Update SEA-DSL docs: pipeline context, error handling, required vs optional annotations, idempotency key warning.
Update technical-debt instructions: abstract method exclusions, xargs usage, marker coverage.
Fix cognitive-extension path in architecture instructions.
Fix @cqrs JSON example.
Relax no‑debt rule in .agents/code-style.instructions.md with tracked/timeboxed markers.
Confirm AGENTS.md policy and adjust if needed.

Step 2: No tests required

Task 6: Checklist + CI

Files:

Modify: tmp/coderabbit_results.md

Step 1: Check off all tasks

Replace each [ ] with [x] after completion.

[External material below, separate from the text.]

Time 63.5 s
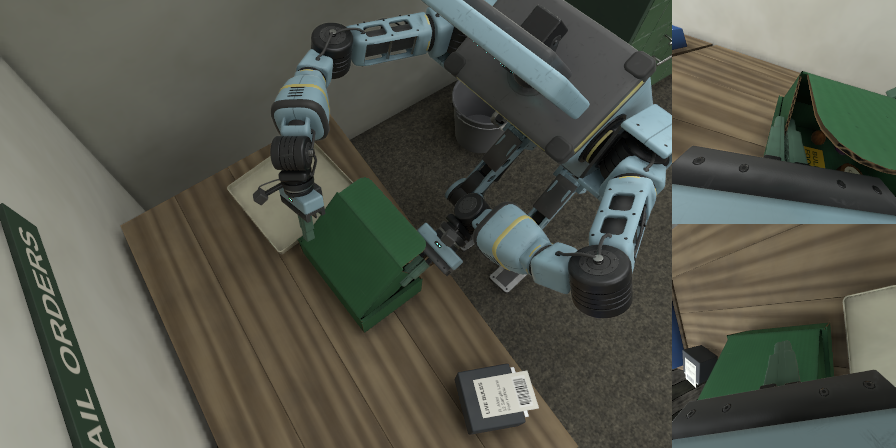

Step 2: Run targeted tests

python -m pytest tools/tests/test_ir_to_manifest.py -v
python -m pytest libs/llm-provider/application/tests/unit/test_list_models_handler.py -v
python -m pytest libs/llm-provider/application/tests/unit/test_generate_embedding_handler.py -v
python -m pytest libs/llm-provider/application/tests/unit/test_complete_chat_handler.py -v
python -m pytest libs/llm-provider/application/tests/unit/test_get_provider_health_handler.py -v

Step 3: Run full CI Run: just ci Expected: PASS.

Step 4: Summarize changes

Provide file list, tests run, and confirm just ci output.